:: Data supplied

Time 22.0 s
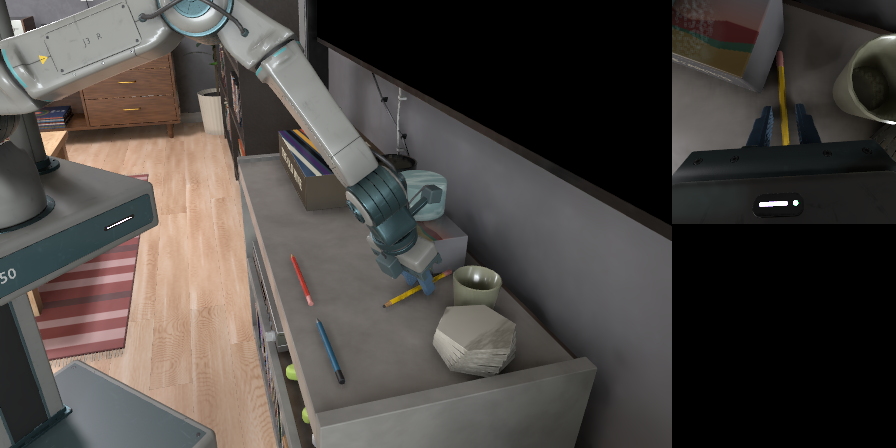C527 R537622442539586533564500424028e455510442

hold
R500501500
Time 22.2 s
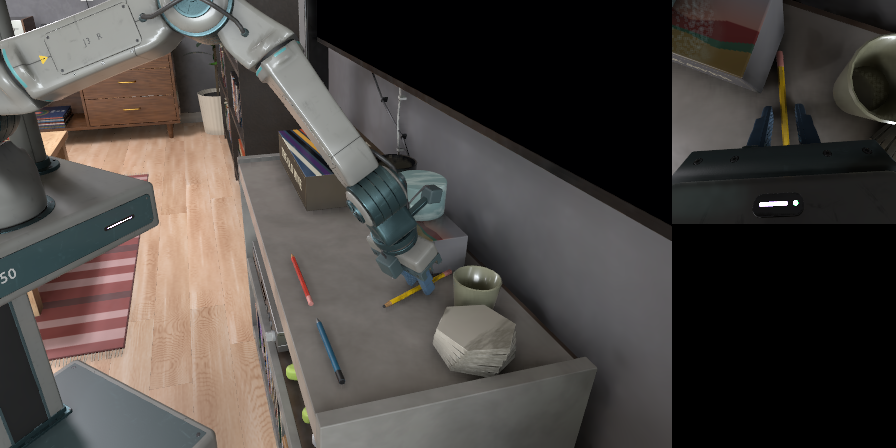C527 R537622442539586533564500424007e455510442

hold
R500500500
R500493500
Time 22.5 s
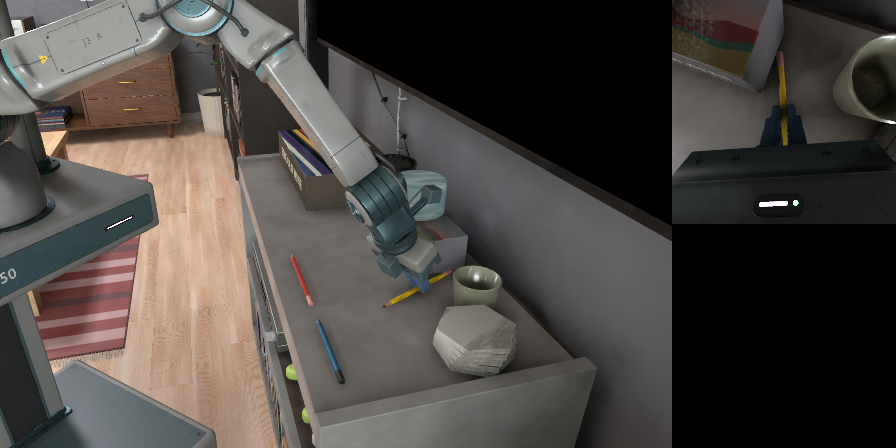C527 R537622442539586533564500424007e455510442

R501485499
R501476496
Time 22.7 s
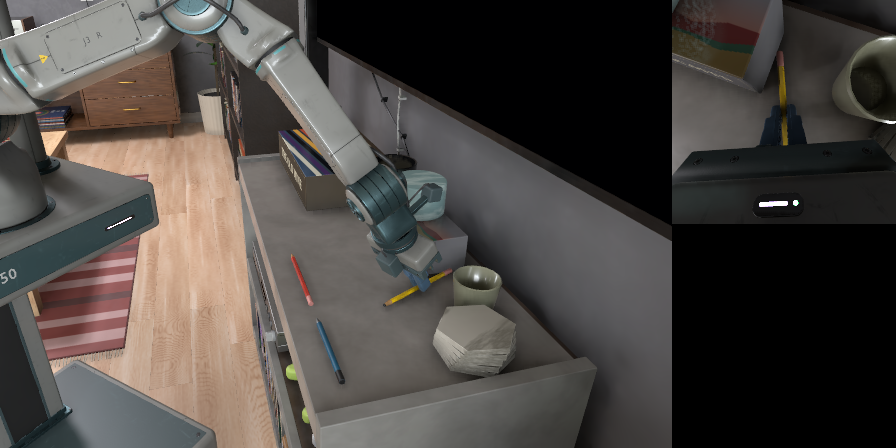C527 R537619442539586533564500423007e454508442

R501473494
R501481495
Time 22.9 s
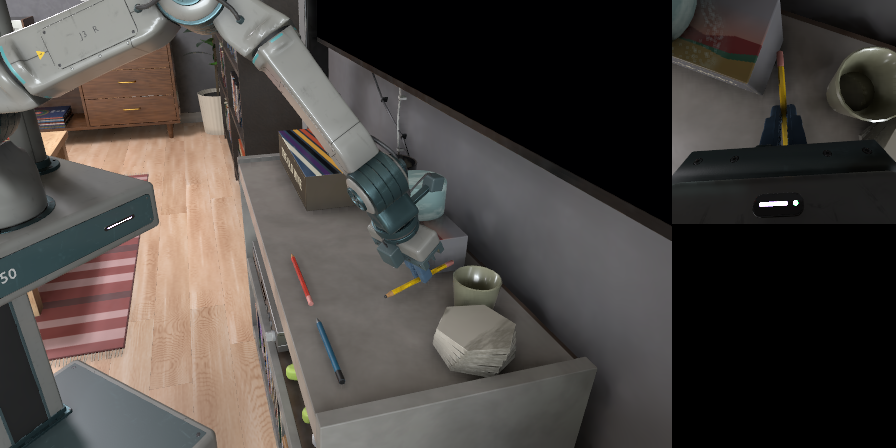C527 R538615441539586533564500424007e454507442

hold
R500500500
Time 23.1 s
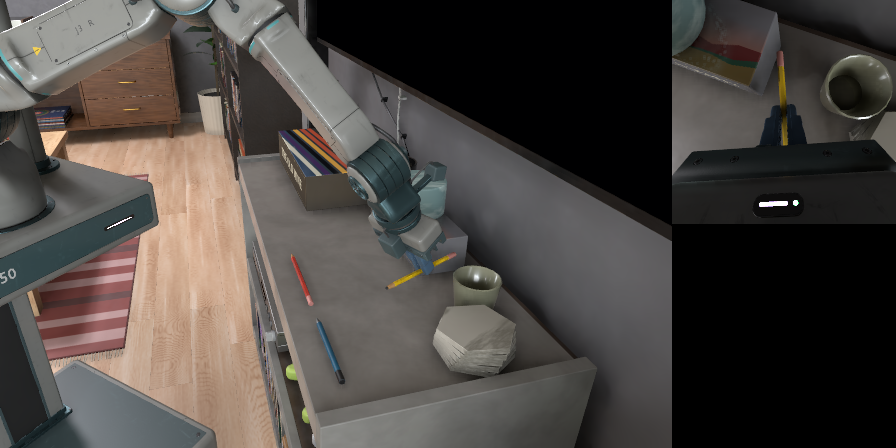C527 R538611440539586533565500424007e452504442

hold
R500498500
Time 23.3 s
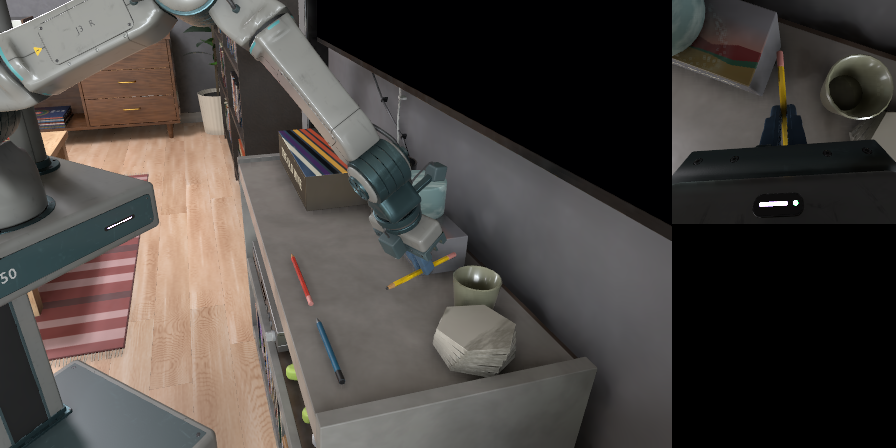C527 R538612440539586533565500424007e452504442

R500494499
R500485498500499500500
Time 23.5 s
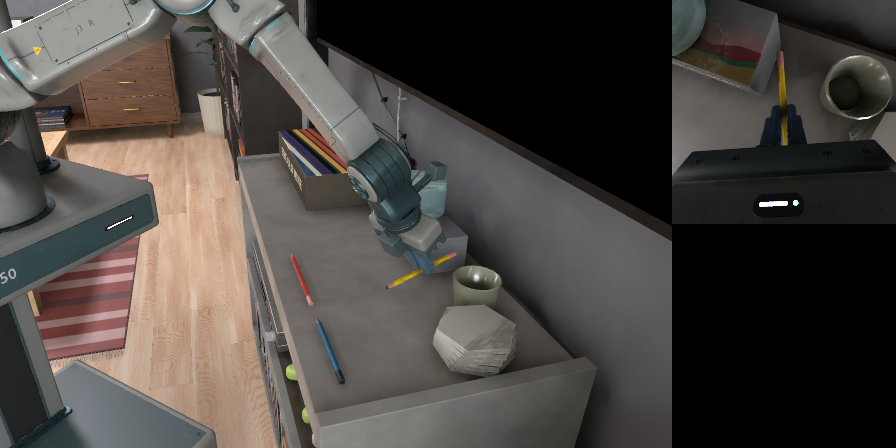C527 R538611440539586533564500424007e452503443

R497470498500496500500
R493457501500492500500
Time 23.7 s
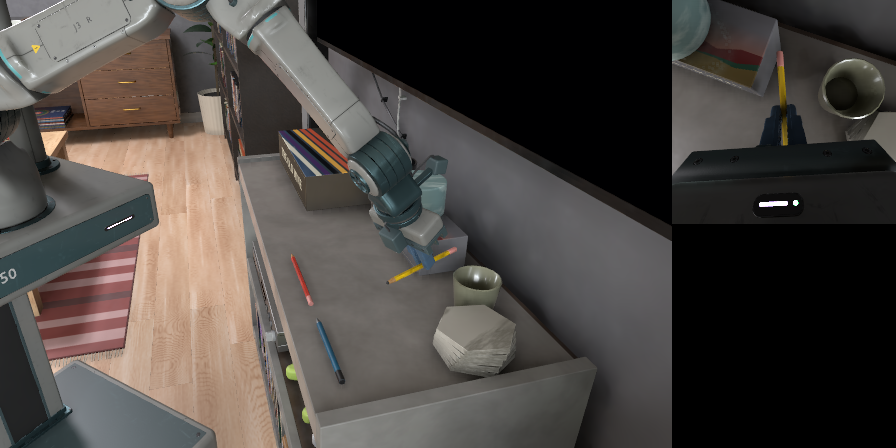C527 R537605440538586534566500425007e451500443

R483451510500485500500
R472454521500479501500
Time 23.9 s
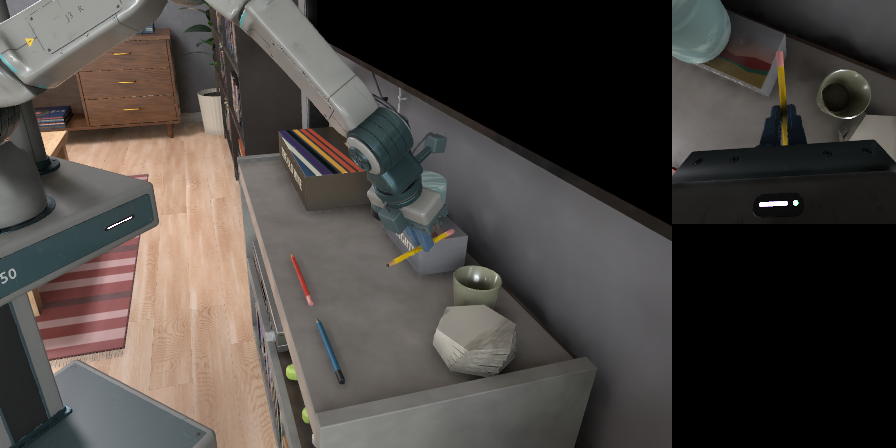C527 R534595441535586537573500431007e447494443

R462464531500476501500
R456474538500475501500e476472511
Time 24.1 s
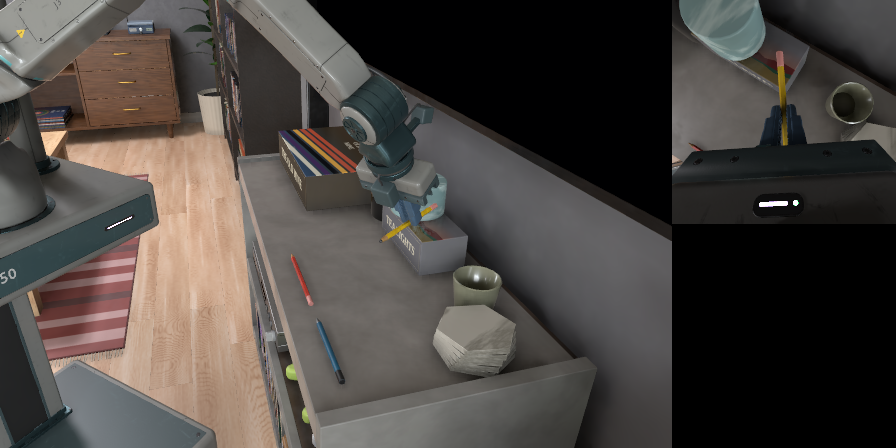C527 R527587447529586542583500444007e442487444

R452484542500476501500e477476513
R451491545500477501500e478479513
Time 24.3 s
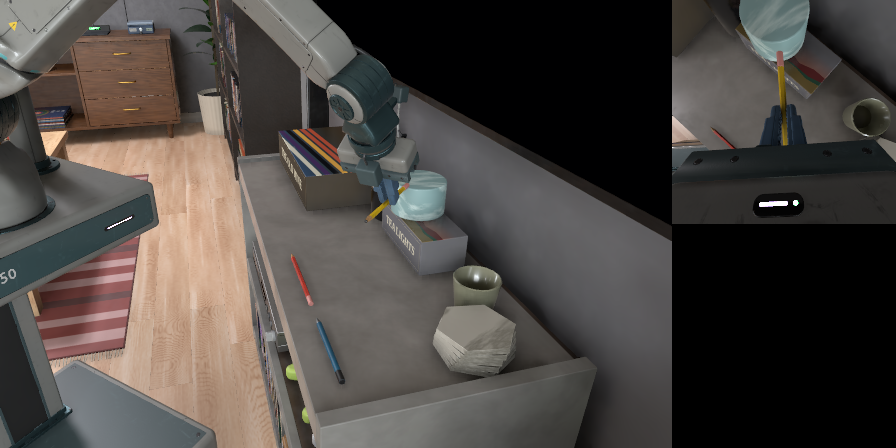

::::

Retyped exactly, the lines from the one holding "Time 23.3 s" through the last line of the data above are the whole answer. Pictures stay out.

Time 23.3 s
C527 R538612440539586533565500424007e452504442

R500494499
R500485498500499500500
Time 23.5 s
C527 R538611440539586533564500424007e452503443

R497470498500496500500
R493457501500492500500
Time 23.7 s
C527 R537605440538586534566500425007e451500443

R483451510500485500500
R472454521500479501500
Time 23.9 s
C527 R534595441535586537573500431007e447494443

R462464531500476501500
R456474538500475501500e476472511
Time 24.1 s
C527 R527587447529586542583500444007e442487444

R452484542500476501500e477476513
R451491545500477501500e478479513
Time 24.3 s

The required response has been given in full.